The purpose of this exercise is not to produce the "best" Tic-Tac-Toe game in the world. Rather, it is to point out that there are many solutions to a problem that a typical student might believe there to be only one solution for (i.e., the one solution the student has already seen). One could not expect CS 13 students (many of whom have only taken one other programming course) to understand concepts like Context Free Grammars and neural nets.
1.2 Basic User Interface
These implementations of the Tic-Tac-Toe game all use the same basic user interface. They present the user with a display that looks something like the following:
0 | 1 | 2 | |
---+---+--- ---+---+---
3 | 4 | 5 | |
---+---+--- ---+---+---
6 | 7 | 8 | |
Your move:
The left-hand Tic-Tac-Toe (TTT) board lists the player's possible moves (the player is always X). The right-hand TTT board displays the current game board. Immediately below the game boards the program will prompt the user for their next move. The user must enter a single digit in the range 0..8. The computer verifies that the user has entered a valid move, makes its move, checks to see if the game is over, and then redisplays the boards. For example, if the user chose move four above, the computer would move to square zero and display the following:
| 1 | 2 O | |
---+---+--- ---+---+---
3 | | 5 | X |
---+---+--- ---+---+---
6 | 7 | 8 | |
Your move:
Note that the computer will not allow the user to move into squares zero or four since these two squares are already occupied.

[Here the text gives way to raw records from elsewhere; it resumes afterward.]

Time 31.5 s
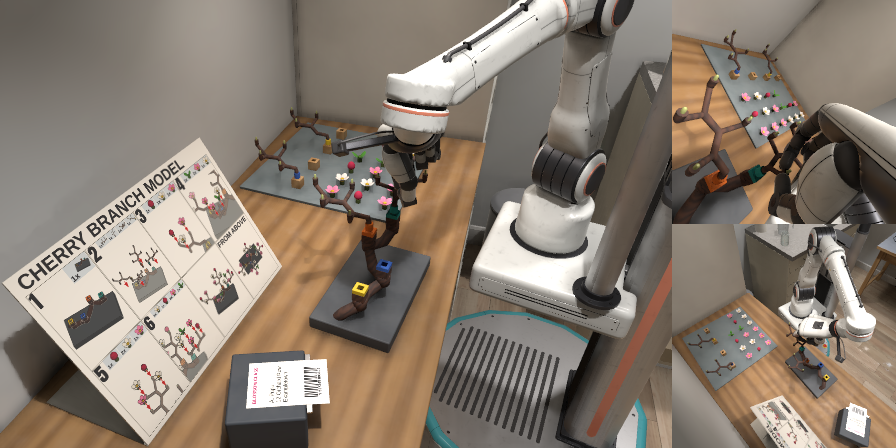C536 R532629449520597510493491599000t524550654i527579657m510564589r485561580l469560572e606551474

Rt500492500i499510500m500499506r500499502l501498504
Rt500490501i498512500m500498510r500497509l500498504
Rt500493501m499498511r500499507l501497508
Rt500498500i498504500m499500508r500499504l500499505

The game is over when the computer wins or when all squares on the game board are filled.
1.3 Algorithms
Although most of these TTT implementations are different, they all use the same basic algorithm; they search for certain patterns on the board and react accordingly when they discover a specific pattern. These programs do make a couple of assumptions. First, they assume the computer can never lose (which is true if the program is written correctly). They also assume that the player and the computer trade off turns (this means that the computer need only consider a small number of configurations early in the game). Finally, these algorithms all use the fact that the TTT game board is symmetrical. That is, the algorithm really only computes the computer's moves for the following three squares:
* | * |
---+---+---
| * |
---+---+---
| |
If the computer determines that it needs to move into one of these squares, then it takes the move and allows the player to make his/her move. If these squares are already occupied, or there isn't an important move in any of these squares, the computer rotates the board 90 degrees counter-clockwise and tries these same three positions (on the new board) again. After rotating the board four times, the computer winds up with the original configuration. If this occurs, and the board isn't completely filled, the computer takes the first available position on the game board.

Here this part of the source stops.